In the second section of this course, we write a VHDL module that can communicate with the ADAU1761 using the I²S protocol. This module can read audio samples from the ZedBoard’s ADC (analog-to-digital converter) and them back to the DAC (digital-to-analog converter).
With this setup, you can implement any audio processing algorithm in VHDL by manipulating the 24-bit left/right audio samples that are coming from the ADC and going to the DAC.
Finally, in the last section of this course, we create a self-checking testbench for the VHDL design. You will learn to use a bus-functional model (BFM) to simulate the external audio codec chip that the DUT (device under test) talks to, and you will see how to visualize audio data in the simulator waveform.

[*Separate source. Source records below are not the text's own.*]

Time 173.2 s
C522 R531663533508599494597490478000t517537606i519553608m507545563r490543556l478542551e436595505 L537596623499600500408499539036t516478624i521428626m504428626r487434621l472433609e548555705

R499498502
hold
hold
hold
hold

This course is only available in the VHDLwhiz Membership.
The membership subscription gives you access to this and many other courses and VHDL resources.

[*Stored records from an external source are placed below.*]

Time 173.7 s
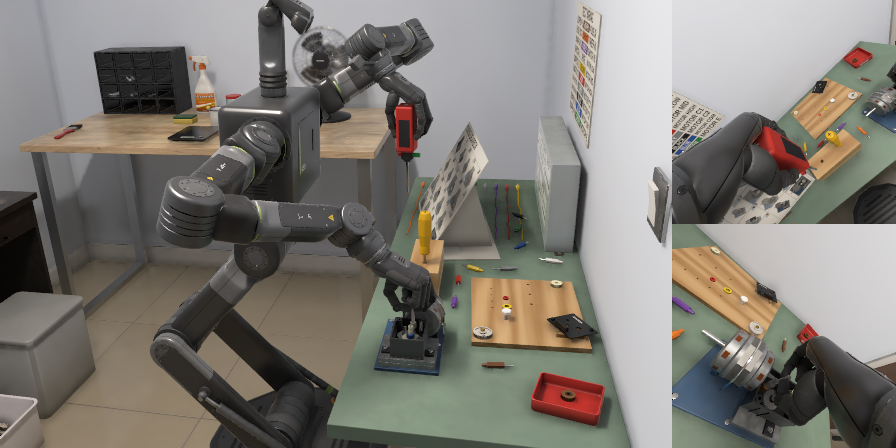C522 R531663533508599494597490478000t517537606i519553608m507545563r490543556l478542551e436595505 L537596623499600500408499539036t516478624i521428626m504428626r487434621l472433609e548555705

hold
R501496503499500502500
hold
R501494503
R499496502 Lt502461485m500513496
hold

You pay monthly to access the membership and can cancel the automatic renewal anytime. There is no lock-in period or hidden fees.
Hardware used in the course
- Xilinx (Avnet) ZedBoard (SKU: AES-Z7EV-7Z020-G)
Resellers: Avnet, Digilent, Farnell, Newark, Mouser, DigiKey
(The ADAU1761 ADC/DAC is on the ZedBoard)
Software used in the course
I am using Windows 10 in the course. All the other software is available for free for Windows and Linux:
- Questa – Intel FPGA Edition(includes Starter Edition)
(Any version of ModelSim or QuestaSim will work) - Xilinx Vivado and Vitis
(Or the implementation software for your FPGA architecture) - Microsoft Visual Studio Code
(Any editor will do) - Generic speakers and mini jack audio cable
- Generic mini jack (male) to mini jack (male) cable
Course outline
The overview below shows the lessons you can access after purchasing this course.
1 – ZedBoard audio pass-through
We start by creating a system-on-chip (SoC) design in Vivado to communicate with the ADAU1761 audio codec chip’s I²C configuration port. Then we write a C program in Vitis to configure the chip using the Zynq-7000 FPGA’s ARM processor.
1.1 - Project overview
Welcome to this bonus series which is a walkthrough of how I created this month's resource item.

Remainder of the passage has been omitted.